I wasn’t
supposed to be here today. I had a “mandatory company meeting” in Stamford, Connecticut. But over the weekend, I began to
pay attention to Isabel, that bright orange spiral then well out over the Atlantic. By Monday, it seemed evident that Isabel
was on a path to come ashore & then head up inland just to the west of Harrisburg, 90 miles west of Paoli. Given how
many miles wide this storm is, we’re certain to get hit with something. What
nobody seems to know is just what.
Normally, when
hurricanes hit the east coast, they “bounce” off the coast & head upward,
becoming Nor’easters. If they’re still hugging the coast when they go up the Jersey shore, we get a serious rain dump. We
live fairly high up in a section of Paoli called Valley Hills. We get a lot of
water cascading down the hill, taking off top soil &, if the gutters are
clogged or the storm’s bad enough, some water in the furnace room.
When Hurricane Floyd came
through in 1999, there was serious flooding in the Philadelphia region. I worked in the IBM offices
in West
Goshen
then & I remember that at noon, we were all told to head home
before the rain got too hard. Because I live just five miles from that office,
I stopped to run an errand & while at the store heard that Paoli Pike, my
direct route home, had flooded in Malvern. So I headed up 202, a longer route
but generally on higher ground.
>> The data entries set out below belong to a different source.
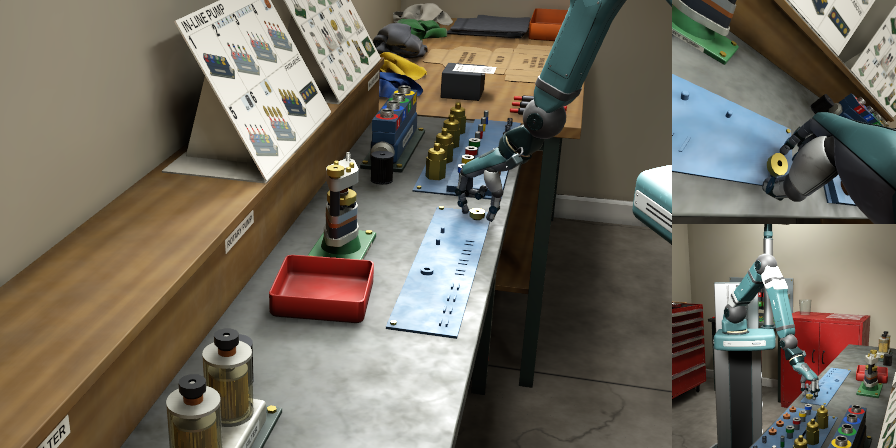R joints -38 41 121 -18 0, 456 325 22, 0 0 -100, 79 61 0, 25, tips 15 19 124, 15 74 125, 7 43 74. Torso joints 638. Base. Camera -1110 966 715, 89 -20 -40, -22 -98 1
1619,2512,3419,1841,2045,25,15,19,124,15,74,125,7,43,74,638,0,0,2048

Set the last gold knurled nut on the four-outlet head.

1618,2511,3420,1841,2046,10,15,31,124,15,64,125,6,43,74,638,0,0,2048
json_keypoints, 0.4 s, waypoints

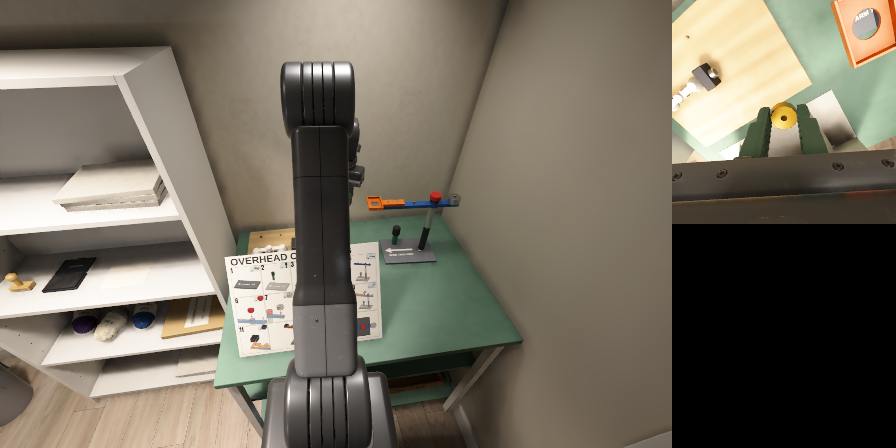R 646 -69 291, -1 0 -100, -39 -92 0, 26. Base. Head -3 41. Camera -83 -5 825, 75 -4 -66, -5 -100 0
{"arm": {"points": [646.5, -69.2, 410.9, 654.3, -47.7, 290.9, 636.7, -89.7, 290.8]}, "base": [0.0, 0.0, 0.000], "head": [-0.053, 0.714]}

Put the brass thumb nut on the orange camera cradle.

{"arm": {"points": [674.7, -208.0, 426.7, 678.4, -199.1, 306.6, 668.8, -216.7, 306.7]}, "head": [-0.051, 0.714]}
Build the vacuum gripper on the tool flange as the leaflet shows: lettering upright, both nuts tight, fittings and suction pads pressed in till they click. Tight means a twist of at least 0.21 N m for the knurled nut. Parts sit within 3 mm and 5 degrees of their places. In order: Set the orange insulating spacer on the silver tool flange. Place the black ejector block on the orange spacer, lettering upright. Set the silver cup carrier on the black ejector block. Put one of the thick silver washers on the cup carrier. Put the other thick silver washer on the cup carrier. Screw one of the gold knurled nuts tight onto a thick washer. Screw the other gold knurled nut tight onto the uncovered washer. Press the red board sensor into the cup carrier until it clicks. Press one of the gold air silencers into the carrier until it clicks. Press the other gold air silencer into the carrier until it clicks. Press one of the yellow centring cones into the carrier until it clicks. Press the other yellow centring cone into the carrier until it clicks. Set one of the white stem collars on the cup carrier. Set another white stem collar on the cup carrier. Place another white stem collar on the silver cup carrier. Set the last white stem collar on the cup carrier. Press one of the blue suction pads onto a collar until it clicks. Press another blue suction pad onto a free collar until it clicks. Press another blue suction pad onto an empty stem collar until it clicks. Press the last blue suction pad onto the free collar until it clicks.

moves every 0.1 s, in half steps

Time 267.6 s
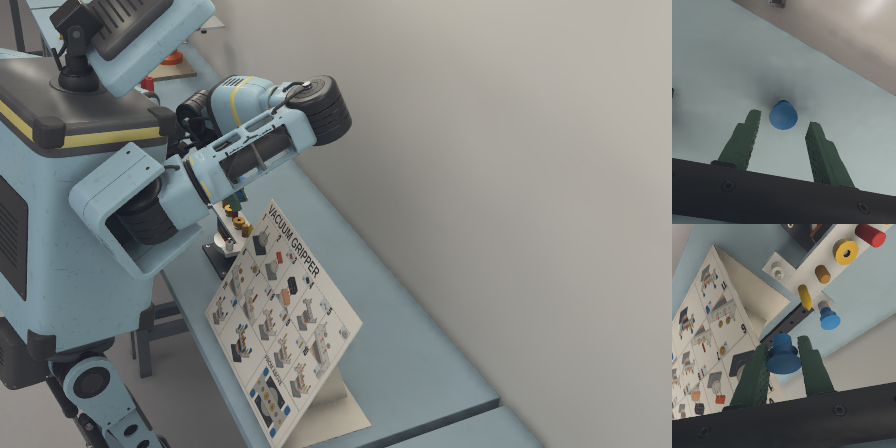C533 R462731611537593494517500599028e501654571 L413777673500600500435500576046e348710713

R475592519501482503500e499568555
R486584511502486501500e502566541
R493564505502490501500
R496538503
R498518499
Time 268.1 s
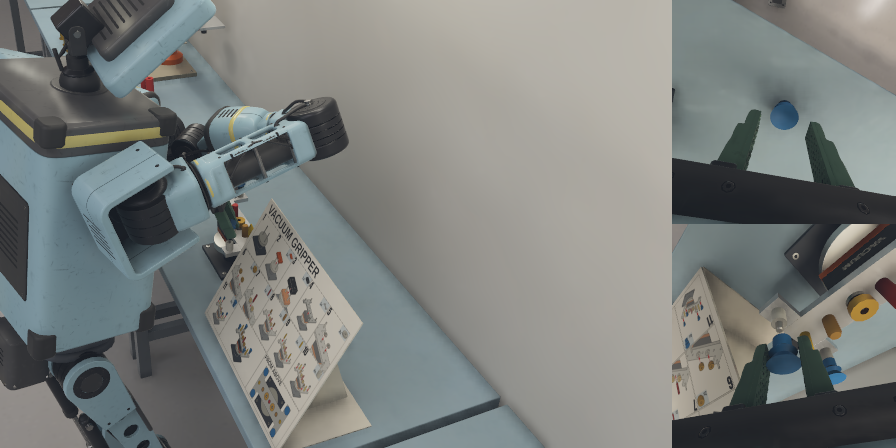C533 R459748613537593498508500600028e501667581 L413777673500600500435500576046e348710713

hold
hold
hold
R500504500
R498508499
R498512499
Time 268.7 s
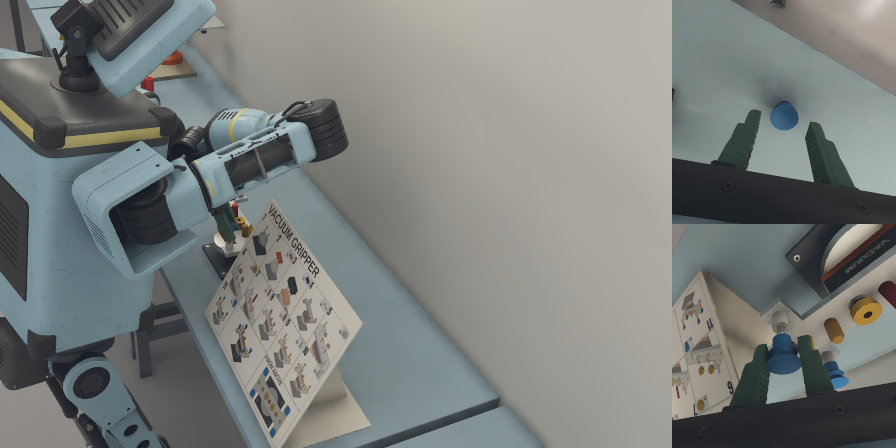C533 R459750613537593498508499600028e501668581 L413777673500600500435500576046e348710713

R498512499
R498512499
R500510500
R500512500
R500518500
It was one of the scariest experiences I’ve
ever had – the rain was so heavy as to make visibility near zero and there were
spots on the freeway itself that were rapidly turning into ponds. I felt like I
just barely made it home.
We never
lost power, so were able to keep in touch with the outside world, and only had
a few buckets of water to deal with in the furnace room. But there were several
deaths, almost all due to flooding, in Chester County and in the larger Philadelphia region. Manayunk, the Philadelphia neighborhood that sits on the banks
of the Schuylkill River, was
inundated. They had to evacuate people in boats.
So Monday,
I took some precautions & made sure that my boss – who lives in Orinda,
California – and the team putting on the meeting in Stamford both know that I
might not show up. It looked pretty clear that I could get to the meeting. But
it also looked pretty clear that I might not be able to get back home again. Especially if I took Amtrak.
Yesterday, the
meeting itself was cancelled, suggesting that either enough other people were
in the same boat – literally – as me, or that there was some concern that
Isabel might turn into a Nor’easter. The office in Stamford is just one block from the water.
So I’m home
today, planning to put up a Plexiglas window bubble that should limit the
water-to-the-furnace-room problem & read the instructions on my brand new “wet-dry vac.” We’re officially in an “Inland
Tropical Storm Wind warning” & a flood watch until some time tomorrow. (A watch
being one step below a “warning” as these things go.) It’s
supposed to start raining around 3:00 today, though the eye won’t reach
up here until midnight or later. Isabel herself appears headed straight for Buffalo, a town I don’t associate with hurricanes.
By then it should just be a big ole rain storm.